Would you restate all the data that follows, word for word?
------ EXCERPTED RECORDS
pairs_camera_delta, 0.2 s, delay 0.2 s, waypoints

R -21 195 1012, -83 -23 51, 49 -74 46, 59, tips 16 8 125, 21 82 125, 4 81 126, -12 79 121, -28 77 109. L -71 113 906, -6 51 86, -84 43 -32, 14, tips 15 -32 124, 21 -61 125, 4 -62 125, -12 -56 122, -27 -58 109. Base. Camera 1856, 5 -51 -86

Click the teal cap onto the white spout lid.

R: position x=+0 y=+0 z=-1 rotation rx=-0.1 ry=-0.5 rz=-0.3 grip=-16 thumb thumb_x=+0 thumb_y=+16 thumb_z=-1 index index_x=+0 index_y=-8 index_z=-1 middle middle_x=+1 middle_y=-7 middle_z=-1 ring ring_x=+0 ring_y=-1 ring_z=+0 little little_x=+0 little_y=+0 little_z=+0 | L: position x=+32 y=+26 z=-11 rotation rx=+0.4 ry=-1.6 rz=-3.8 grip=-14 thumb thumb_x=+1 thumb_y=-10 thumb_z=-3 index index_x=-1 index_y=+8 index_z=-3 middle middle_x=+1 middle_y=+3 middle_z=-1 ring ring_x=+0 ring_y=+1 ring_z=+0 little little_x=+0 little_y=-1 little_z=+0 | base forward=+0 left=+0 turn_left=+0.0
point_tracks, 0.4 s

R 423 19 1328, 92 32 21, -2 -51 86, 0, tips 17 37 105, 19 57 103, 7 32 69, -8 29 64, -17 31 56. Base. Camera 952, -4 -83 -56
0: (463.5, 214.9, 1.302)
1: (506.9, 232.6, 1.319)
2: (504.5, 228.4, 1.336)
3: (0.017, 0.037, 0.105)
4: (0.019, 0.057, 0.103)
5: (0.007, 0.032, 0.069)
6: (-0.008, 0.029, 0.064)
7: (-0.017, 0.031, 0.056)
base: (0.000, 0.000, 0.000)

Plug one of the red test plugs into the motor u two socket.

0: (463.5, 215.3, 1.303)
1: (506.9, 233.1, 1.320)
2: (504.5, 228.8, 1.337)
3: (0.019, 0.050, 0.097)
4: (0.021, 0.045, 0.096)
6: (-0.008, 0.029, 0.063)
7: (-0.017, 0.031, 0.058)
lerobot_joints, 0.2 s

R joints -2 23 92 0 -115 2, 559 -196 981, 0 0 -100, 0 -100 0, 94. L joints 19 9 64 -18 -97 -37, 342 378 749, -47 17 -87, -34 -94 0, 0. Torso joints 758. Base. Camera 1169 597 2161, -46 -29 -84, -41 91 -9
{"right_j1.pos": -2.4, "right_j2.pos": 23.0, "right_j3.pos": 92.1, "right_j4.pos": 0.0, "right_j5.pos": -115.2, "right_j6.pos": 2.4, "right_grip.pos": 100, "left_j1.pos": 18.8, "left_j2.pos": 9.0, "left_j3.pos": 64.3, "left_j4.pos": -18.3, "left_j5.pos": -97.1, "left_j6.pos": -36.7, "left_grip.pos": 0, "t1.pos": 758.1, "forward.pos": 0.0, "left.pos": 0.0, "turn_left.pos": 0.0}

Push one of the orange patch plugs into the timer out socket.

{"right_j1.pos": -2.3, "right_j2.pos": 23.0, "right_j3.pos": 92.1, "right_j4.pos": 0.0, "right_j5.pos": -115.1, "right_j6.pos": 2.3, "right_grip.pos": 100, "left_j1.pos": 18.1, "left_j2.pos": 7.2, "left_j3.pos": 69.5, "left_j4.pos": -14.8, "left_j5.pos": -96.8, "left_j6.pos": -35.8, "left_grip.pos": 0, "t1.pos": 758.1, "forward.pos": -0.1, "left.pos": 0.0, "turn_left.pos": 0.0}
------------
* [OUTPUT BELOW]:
pairs_camera_delta, 0.2 s, delay 0.2 s, waypoints

R -21 195 1012, -83 -23 51, 49 -74 46, 59, tips 16 8 125, 21 82 125, 4 81 126, -12 79 121, -28 77 109. L -71 113 906, -6 51 86, -84 43 -32, 14, tips 15 -32 124, 21 -61 125, 4 -62 125, -12 -56 122, -27 -58 109. Base. Camera 1856, 5 -51 -86

Click the teal cap onto the white spout lid.

R: position x=+0 y=+0 z=-1 rotation rx=-0.1 ry=-0.5 rz=-0.3 grip=-16 thumb thumb_x=+0 thumb_y=+16 thumb_z=-1 index index_x=+0 index_y=-8 index_z=-1 middle middle_x=+1 middle_y=-7 middle_z=-1 ring ring_x=+0 ring_y=-1 ring_z=+0 little little_x=+0 little_y=+0 little_z=+0 | L: position x=+32 y=+26 z=-11 rotation rx=+0.4 ry=-1.6 rz=-3.8 grip=-14 thumb thumb_x=+1 thumb_y=-10 thumb_z=-3 index index_x=-1 index_y=+8 index_z=-3 middle middle_x=+1 middle_y=+3 middle_z=-1 ring ring_x=+0 ring_y=+1 ring_z=+0 little little_x=+0 little_y=-1 little_z=+0 | base forward=+0 left=+0 turn_left=+0.0
point_tracks, 0.4 s

R 423 19 1328, 92 32 21, -2 -51 86, 0, tips 17 37 105, 19 57 103, 7 32 69, -8 29 64, -17 31 56. Base. Camera 952, -4 -83 -56
0: (463.5, 214.9, 1.302)
1: (506.9, 232.6, 1.319)
2: (504.5, 228.4, 1.336)
3: (0.017, 0.037, 0.105)
4: (0.019, 0.057, 0.103)
5: (0.007, 0.032, 0.069)
6: (-0.008, 0.029, 0.064)
7: (-0.017, 0.031, 0.056)
base: (0.000, 0.000, 0.000)

Plug one of the red test plugs into the motor u two socket.

0: (463.5, 215.3, 1.303)
1: (506.9, 233.1, 1.320)
2: (504.5, 228.8, 1.337)
3: (0.019, 0.050, 0.097)
4: (0.021, 0.045, 0.096)
6: (-0.008, 0.029, 0.063)
7: (-0.017, 0.031, 0.058)
lerobot_joints, 0.2 s

R joints -2 23 92 0 -115 2, 559 -196 981, 0 0 -100, 0 -100 0, 94. L joints 19 9 64 -18 -97 -37, 342 378 749, -47 17 -87, -34 -94 0, 0. Torso joints 758. Base. Camera 1169 597 2161, -46 -29 -84, -41 91 -9
{"right_j1.pos": -2.4, "right_j2.pos": 23.0, "right_j3.pos": 92.1, "right_j4.pos": 0.0, "right_j5.pos": -115.2, "right_j6.pos": 2.4, "right_grip.pos": 100, "left_j1.pos": 18.8, "left_j2.pos": 9.0, "left_j3.pos": 64.3, "left_j4.pos": -18.3, "left_j5.pos": -97.1, "left_j6.pos": -36.7, "left_grip.pos": 0, "t1.pos": 758.1, "forward.pos": 0.0, "left.pos": 0.0, "turn_left.pos": 0.0}

Push one of the orange patch plugs into the timer out socket.

{"right_j1.pos": -2.3, "right_j2.pos": 23.0, "right_j3.pos": 92.1, "right_j4.pos": 0.0, "right_j5.pos": -115.1, "right_j6.pos": 2.3, "right_grip.pos": 100, "left_j1.pos": 18.1, "left_j2.pos": 7.2, "left_j3.pos": 69.5, "left_j4.pos": -14.8, "left_j5.pos": -96.8, "left_j6.pos": -35.8, "left_grip.pos": 0, "t1.pos": 758.1, "forward.pos": -0.1, "left.pos": 0.0, "turn_left.pos": 0.0}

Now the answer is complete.